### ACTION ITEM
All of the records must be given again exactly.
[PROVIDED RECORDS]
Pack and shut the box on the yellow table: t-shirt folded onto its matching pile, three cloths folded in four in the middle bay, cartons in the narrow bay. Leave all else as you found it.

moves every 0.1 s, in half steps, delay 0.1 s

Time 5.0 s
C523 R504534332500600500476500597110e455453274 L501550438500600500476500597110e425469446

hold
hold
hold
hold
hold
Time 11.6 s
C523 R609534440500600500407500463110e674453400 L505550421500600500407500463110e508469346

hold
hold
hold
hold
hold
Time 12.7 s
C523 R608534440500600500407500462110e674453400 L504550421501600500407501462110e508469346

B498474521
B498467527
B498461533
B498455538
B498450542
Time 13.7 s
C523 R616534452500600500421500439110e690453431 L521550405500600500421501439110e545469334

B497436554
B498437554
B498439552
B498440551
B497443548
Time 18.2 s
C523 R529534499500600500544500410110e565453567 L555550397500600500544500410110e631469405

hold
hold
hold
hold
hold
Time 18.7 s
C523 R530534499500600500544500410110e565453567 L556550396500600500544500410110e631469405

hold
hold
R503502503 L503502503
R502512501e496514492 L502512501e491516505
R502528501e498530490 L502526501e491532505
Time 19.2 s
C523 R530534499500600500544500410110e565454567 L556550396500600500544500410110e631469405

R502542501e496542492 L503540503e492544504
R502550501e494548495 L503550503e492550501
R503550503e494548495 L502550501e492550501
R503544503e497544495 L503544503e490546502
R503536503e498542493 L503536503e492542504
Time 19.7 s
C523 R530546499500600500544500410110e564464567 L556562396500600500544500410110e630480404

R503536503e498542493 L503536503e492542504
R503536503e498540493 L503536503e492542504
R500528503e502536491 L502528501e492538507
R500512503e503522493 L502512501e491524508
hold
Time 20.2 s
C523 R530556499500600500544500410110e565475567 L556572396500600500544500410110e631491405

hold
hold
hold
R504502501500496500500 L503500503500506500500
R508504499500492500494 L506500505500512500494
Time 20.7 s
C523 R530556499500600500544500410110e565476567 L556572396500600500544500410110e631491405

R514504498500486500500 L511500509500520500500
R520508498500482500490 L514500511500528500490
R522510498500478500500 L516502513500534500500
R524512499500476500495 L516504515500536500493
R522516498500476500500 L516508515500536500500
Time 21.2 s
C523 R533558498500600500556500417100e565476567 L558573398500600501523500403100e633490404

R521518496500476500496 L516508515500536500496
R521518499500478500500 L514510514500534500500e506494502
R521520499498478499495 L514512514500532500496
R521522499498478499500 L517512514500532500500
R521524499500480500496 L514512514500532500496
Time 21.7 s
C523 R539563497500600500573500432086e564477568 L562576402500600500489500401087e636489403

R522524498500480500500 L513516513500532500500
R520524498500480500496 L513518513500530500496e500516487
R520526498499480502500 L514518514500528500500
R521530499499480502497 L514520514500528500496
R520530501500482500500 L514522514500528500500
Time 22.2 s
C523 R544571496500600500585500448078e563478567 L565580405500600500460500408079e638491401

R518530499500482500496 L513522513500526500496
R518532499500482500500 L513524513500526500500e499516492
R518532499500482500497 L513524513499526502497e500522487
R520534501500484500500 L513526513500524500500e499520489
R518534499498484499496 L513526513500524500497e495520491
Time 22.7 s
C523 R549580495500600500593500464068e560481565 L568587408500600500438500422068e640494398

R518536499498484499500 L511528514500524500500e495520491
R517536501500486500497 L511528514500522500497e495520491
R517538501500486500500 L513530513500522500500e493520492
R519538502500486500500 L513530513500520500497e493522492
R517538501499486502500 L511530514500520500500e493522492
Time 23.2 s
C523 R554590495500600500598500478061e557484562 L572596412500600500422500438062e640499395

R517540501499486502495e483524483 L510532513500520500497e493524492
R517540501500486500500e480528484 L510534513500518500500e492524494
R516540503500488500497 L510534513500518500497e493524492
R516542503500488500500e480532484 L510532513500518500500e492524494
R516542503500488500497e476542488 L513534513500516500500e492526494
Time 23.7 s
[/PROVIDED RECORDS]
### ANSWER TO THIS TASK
Pack and shut the box on the yellow table: t-shirt folded onto its matching pile, three cloths folded in four in the middle bay, cartons in the narrow bay. Leave all else as you found it.

moves every 0.1 s, in half steps, delay 0.1 s

Time 5.0 s
C523 R504534332500600500476500597110e455453274 L501550438500600500476500597110e425469446

hold
hold
hold
hold
hold
Time 11.6 s
C523 R609534440500600500407500463110e674453400 L505550421500600500407500463110e508469346

hold
hold
hold
hold
hold
Time 12.7 s
C523 R608534440500600500407500462110e674453400 L504550421501600500407501462110e508469346

B498474521
B498467527
B498461533
B498455538
B498450542
Time 13.7 s
C523 R616534452500600500421500439110e690453431 L521550405500600500421501439110e545469334

B497436554
B498437554
B498439552
B498440551
B497443548
Time 18.2 s
C523 R529534499500600500544500410110e565453567 L555550397500600500544500410110e631469405

hold
hold
hold
hold
hold
Time 18.7 s
C523 R530534499500600500544500410110e565453567 L556550396500600500544500410110e631469405

hold
hold
R503502503 L503502503
R502512501e496514492 L502512501e491516505
R502528501e498530490 L502526501e491532505
Time 19.2 s
C523 R530534499500600500544500410110e565454567 L556550396500600500544500410110e631469405

R502542501e496542492 L503540503e492544504
R502550501e494548495 L503550503e492550501
R503550503e494548495 L502550501e492550501
R503544503e497544495 L503544503e490546502
R503536503e498542493 L503536503e492542504
Time 19.7 s
C523 R530546499500600500544500410110e564464567 L556562396500600500544500410110e630480404

R503536503e498542493 L503536503e492542504
R503536503e498540493 L503536503e492542504
R500528503e502536491 L502528501e492538507
R500512503e503522493 L502512501e491524508
hold
Time 20.2 s
C523 R530556499500600500544500410110e565475567 L556572396500600500544500410110e631491405

hold
hold
hold
R504502501500496500500 L503500503500506500500
R508504499500492500494 L506500505500512500494
Time 20.7 s
C523 R530556499500600500544500410110e565476567 L556572396500600500544500410110e631491405

R514504498500486500500 L511500509500520500500
R520508498500482500490 L514500511500528500490
R522510498500478500500 L516502513500534500500
R524512499500476500495 L516504515500536500493
R522516498500476500500 L516508515500536500500
Time 21.2 s
C523 R533558498500600500556500417100e565476567 L558573398500600501523500403100e633490404

R521518496500476500496 L516508515500536500496
R521518499500478500500 L514510514500534500500e506494502
R521520499498478499495 L514512514500532500496
R521522499498478499500 L517512514500532500500
R521524499500480500496 L514512514500532500496
Time 21.7 s
C523 R539563497500600500573500432086e564477568 L562576402500600500489500401087e636489403

R522524498500480500500 L513516513500532500500
R520524498500480500496 L513518513500530500496e500516487
R520526498499480502500 L514518514500528500500
R521530499499480502497 L514520514500528500496
R520530501500482500500 L514522514500528500500
Time 22.2 s
C523 R544571496500600500585500448078e563478567 L565580405500600500460500408079e638491401

R518530499500482500496 L513522513500526500496
R518532499500482500500 L513524513500526500500e499516492
R518532499500482500497 L513524513499526502497e500522487
R520534501500484500500 L513526513500524500500e499520489
R518534499498484499496 L513526513500524500497e495520491
Time 22.7 s
C523 R549580495500600500593500464068e560481565 L568587408500600500438500422068e640494398

R518536499498484499500 L511528514500524500500e495520491
R517536501500486500497 L511528514500522500497e495520491
R517538501500486500500 L513530513500522500500e493520492
R519538502500486500500 L513530513500520500497e493522492
R517538501499486502500 L511530514500520500500e493522492
Time 23.2 s
C523 R554590495500600500598500478061e557484562 L572596412500600500422500438062e640499395

R517540501499486502495e483524483 L510532513500520500497e493524492
R517540501500486500500e480528484 L510534513500518500500e492524494
R516540503500488500497 L510534513500518500497e493524492
R516542503500488500500e480532484 L510532513500518500500e492524494
R516542503500488500497e476542488 L513534513500516500500e492526494
Time 23.7 s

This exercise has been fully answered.